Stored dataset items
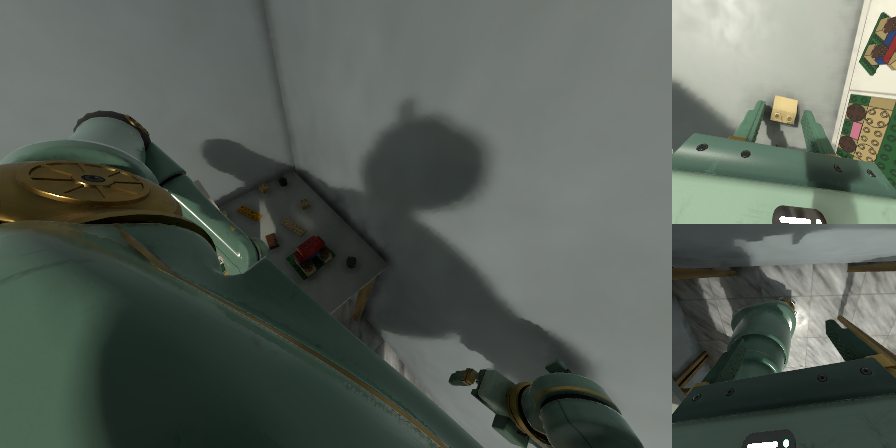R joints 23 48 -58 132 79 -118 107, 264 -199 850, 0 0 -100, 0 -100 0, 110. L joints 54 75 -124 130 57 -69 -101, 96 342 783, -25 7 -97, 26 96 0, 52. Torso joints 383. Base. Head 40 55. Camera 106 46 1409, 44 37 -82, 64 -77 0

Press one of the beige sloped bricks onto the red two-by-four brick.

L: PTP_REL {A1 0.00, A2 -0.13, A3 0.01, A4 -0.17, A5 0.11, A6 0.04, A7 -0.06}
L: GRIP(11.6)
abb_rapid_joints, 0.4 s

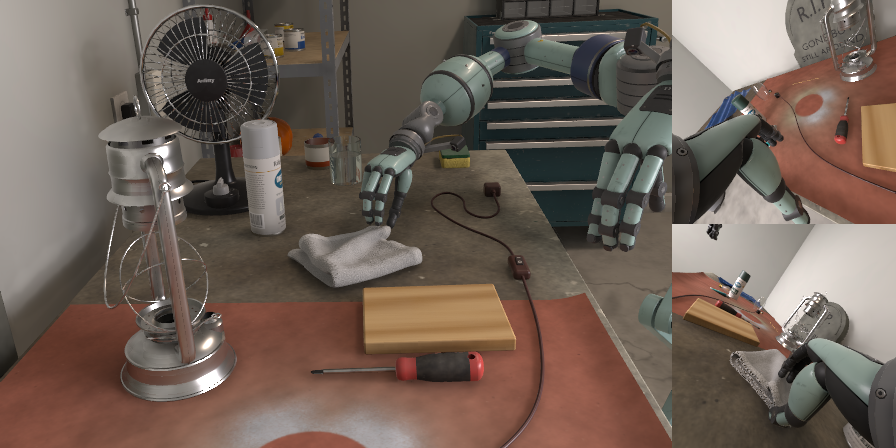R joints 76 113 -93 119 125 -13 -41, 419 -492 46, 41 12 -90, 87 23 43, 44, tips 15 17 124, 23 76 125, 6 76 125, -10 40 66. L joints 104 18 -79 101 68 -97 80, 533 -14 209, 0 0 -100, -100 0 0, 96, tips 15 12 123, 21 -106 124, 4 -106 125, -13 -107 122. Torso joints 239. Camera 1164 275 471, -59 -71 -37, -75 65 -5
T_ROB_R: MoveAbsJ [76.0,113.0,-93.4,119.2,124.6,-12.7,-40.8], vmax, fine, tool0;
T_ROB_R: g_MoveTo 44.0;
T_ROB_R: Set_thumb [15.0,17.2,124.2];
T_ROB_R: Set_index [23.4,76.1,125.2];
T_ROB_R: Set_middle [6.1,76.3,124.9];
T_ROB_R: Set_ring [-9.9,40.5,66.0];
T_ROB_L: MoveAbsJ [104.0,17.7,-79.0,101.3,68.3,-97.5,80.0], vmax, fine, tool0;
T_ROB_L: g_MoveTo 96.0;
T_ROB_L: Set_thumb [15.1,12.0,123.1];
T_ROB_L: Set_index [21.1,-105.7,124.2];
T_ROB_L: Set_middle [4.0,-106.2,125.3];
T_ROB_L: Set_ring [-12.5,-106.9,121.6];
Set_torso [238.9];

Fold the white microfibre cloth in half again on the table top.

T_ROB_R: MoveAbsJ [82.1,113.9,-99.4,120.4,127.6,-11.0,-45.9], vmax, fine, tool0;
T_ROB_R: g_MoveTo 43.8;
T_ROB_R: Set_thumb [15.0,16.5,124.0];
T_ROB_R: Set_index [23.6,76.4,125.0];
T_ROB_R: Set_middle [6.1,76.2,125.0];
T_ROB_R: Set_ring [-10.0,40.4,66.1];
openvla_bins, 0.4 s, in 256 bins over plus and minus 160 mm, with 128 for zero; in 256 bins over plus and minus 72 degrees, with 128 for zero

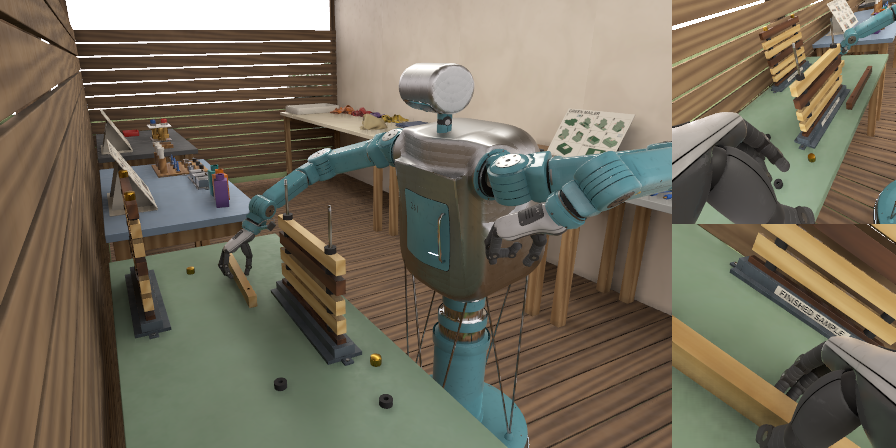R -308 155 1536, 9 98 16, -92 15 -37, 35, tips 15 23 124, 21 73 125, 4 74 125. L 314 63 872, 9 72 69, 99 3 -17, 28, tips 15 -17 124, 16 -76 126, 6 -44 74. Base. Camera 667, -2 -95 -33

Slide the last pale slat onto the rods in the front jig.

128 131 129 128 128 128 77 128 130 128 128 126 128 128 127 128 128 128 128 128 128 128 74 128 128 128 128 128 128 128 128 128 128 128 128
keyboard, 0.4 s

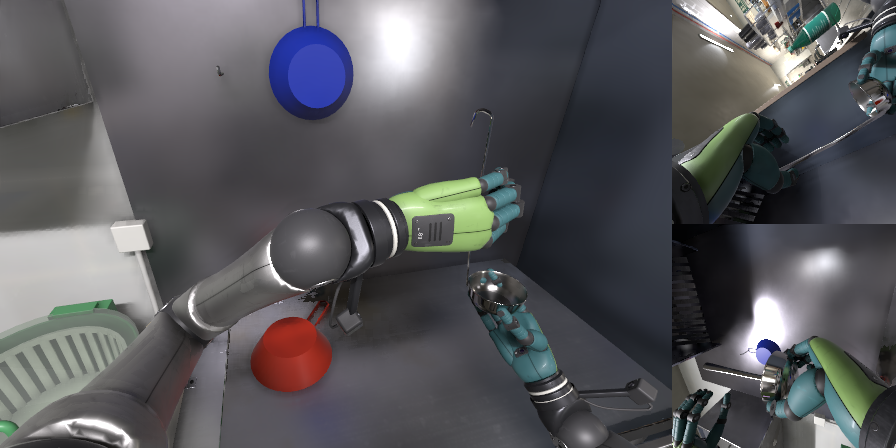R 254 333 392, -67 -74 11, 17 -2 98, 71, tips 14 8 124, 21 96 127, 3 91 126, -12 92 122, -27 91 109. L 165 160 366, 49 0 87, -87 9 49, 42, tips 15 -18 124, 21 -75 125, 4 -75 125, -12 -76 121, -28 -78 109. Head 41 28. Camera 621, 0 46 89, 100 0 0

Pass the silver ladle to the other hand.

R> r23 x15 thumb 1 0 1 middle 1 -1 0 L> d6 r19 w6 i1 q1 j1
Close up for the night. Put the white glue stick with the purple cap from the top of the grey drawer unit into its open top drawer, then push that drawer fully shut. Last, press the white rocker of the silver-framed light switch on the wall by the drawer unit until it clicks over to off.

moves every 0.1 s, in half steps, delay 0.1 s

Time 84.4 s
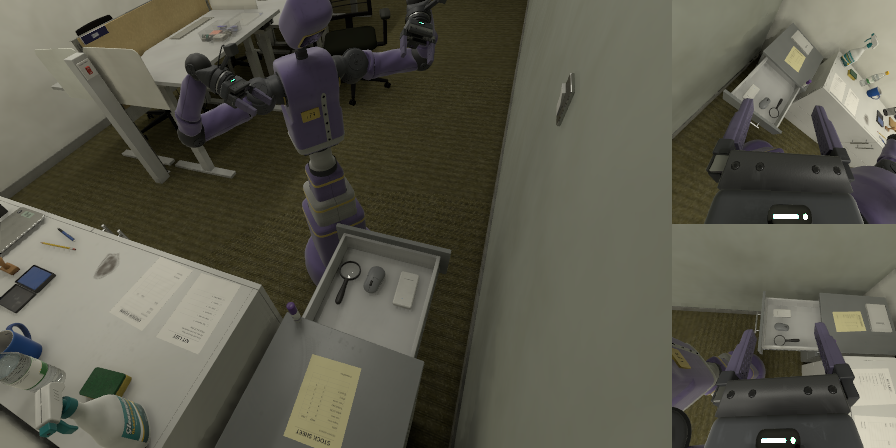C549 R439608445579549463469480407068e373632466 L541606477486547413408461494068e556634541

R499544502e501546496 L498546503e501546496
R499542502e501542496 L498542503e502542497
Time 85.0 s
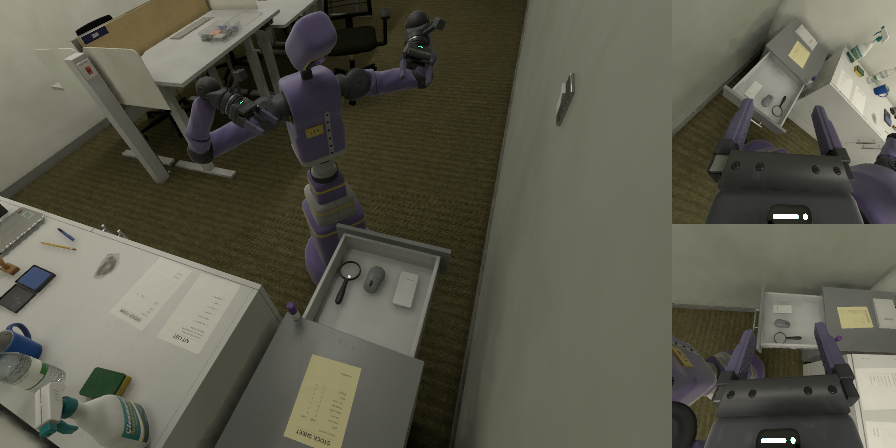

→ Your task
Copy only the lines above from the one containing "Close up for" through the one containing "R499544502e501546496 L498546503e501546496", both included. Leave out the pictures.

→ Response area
Close up for the night. Put the white glue stick with the purple cap from the top of the grey drawer unit into its open top drawer, then push that drawer fully shut. Last, press the white rocker of the silver-framed light switch on the wall by the drawer unit until it clicks over to off.

moves every 0.1 s, in half steps, delay 0.1 s

Time 84.4 s
C549 R439608445579549463469480407068e373632466 L541606477486547413408461494068e556634541

R499544502e501546496 L498546503e501546496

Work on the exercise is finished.